Visitors enter the exhibit by walking through a group of black men’s jackets hanging with several cowbells. “This is a way to stimulate all senses, because, in addition to the sound made by the bells, one feels and smells the jackets imbued with a fragrance that smells fresh and clean,” said Marras. The jackets, as well as a huge tower of around 200 skirts, are old pieces from Sardinia, Marras’ home island, as none of his fashion designs are on display here. The room, painted gray, will be dimly lit, so that each piece should be seen close up. A group of antique iron and brass beds hover as in a sculpture above the jackets at the entrance.

Marras’ creative world blends cinema and poetry, history and visual arts. For curator Miglietti, “everything for Antonio is artistic material, his personal history, his island, his dogs, the horizon, history…” Marras’ recurring obsessions, for teeth or hands with long painted nails, for example, are also central.

She emphasized how Marras “collects, assembles and keeps everything as he is afraid of death, of voids, but nothing is dead. He gives voice to materials. It’s as if he hears the voice of things that have been cast away.”
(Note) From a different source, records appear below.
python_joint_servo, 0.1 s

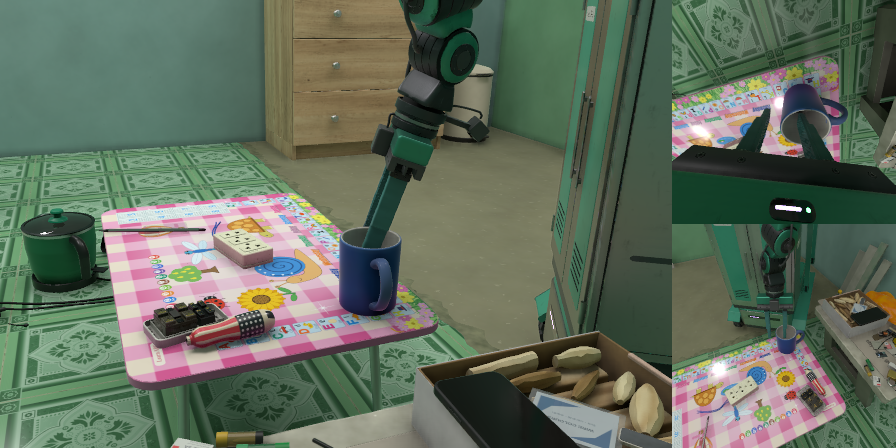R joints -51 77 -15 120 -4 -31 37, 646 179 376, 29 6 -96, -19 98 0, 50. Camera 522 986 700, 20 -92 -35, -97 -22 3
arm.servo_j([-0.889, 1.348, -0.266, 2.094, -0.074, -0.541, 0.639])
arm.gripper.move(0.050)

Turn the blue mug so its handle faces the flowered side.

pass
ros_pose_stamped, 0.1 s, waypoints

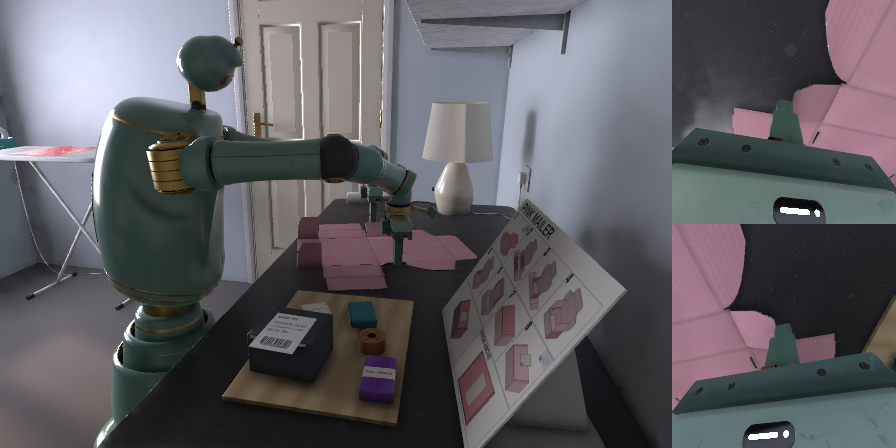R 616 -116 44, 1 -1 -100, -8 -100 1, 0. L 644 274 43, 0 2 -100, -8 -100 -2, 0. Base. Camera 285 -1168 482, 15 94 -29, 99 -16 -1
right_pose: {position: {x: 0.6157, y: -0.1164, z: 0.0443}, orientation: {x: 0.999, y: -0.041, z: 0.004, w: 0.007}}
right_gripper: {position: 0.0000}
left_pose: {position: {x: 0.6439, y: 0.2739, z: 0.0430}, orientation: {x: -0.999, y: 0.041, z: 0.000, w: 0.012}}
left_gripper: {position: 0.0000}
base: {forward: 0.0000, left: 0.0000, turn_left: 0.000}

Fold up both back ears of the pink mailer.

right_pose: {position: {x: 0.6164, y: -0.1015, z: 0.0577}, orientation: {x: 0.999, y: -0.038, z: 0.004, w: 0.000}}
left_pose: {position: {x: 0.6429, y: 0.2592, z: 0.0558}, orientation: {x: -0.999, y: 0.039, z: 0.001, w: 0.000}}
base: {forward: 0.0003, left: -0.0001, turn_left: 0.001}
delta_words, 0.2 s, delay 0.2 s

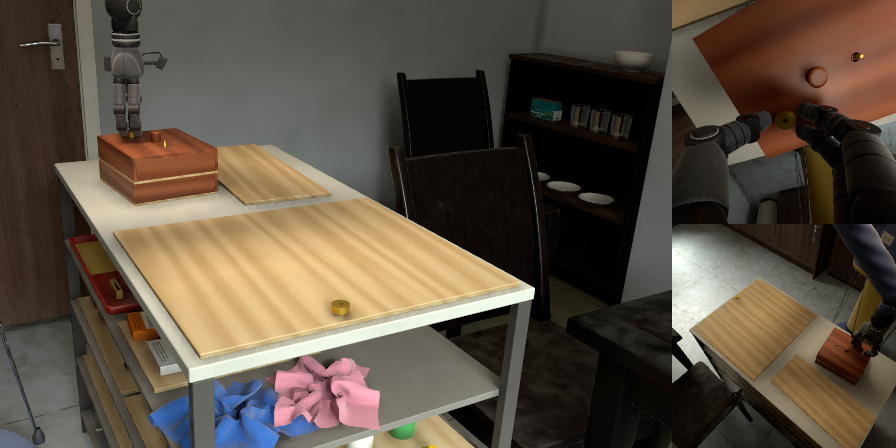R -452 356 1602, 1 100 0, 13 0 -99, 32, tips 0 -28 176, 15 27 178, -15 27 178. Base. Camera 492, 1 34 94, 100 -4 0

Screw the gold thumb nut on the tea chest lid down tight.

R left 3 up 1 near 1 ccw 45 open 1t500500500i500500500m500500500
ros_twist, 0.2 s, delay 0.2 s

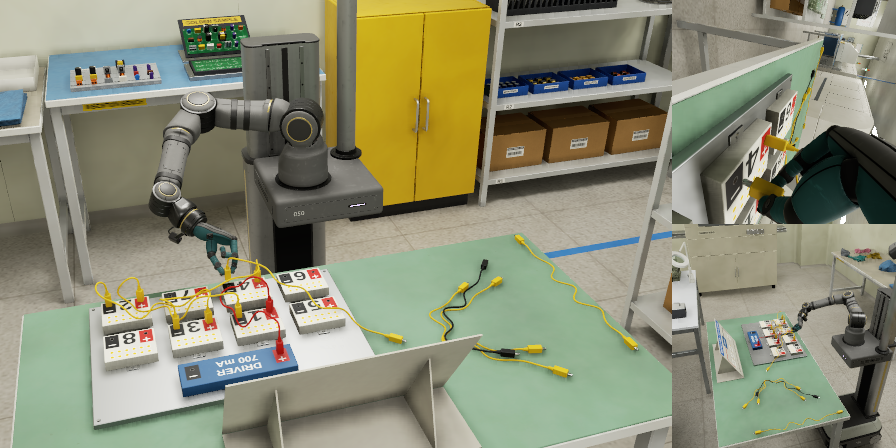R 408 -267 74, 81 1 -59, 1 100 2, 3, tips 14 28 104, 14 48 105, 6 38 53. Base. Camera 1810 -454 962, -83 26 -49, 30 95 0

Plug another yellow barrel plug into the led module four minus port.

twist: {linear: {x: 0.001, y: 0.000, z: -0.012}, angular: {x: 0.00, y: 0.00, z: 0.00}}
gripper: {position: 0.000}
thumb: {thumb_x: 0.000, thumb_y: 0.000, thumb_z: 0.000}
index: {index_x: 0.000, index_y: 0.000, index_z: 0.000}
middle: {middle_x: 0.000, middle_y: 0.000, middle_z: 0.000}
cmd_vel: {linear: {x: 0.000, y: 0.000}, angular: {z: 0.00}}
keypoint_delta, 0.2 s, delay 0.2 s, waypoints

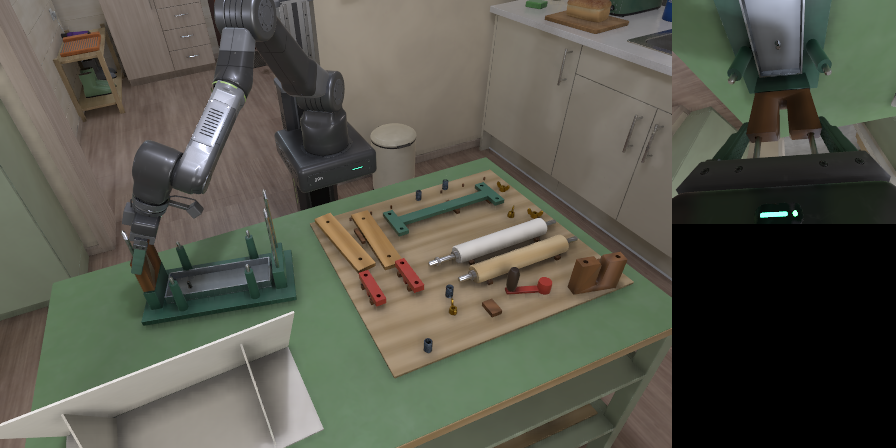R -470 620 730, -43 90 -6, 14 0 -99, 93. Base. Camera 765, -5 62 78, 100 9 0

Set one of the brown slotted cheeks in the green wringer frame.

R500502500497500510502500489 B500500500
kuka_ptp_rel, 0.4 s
She also underscored Marras’ “courageous” decision to accept the Triennale’s offer. “For many years, he kept everything hidden away.” There are several references throughout the exhibit to his long-standing relation with artists Maria Lai and Carol Rama, who encouraged Marras to show his art.

Several installations are set up, marked off by old doors and window frames, creating separate rooms. In one, Marras re-created a school, with old stuffed animals, each wearing a different look, sitting at tiny desks. In another, oversize cones are covered by old nightgowns stitched together and lit up from inside. Another is a boudoir, strewn with rugs, hiding erotic drawings. Marras’ talent for scenography is no secret for those who have attended his fashion shows, where the runway is always the stage for theatrical presentations.

“My concept of art is one where there are no barriers or borders,” said Marras. “I work materials in different ways. I believe in fusion, assembling different arts that create something else, it’s my way. I don’t have limits or scruples, I am [naïf].”

The designer also admitted he liked to “pick up things that have been thrown away.” One example is an old tennis ball, opened and dismembered that his son once picked up and gave to Marras. “I always kept it and now it’s framed,” grinned Marras.

A very long table displays Marras’ countless agendas and notebooks, which he has been filling during his trips around the world. “The exhibit is a way to put order in my chaos,” he said.

A catalogue in Italian and English published by Skira will include texts by the curator, artists, musicians, writers and poets.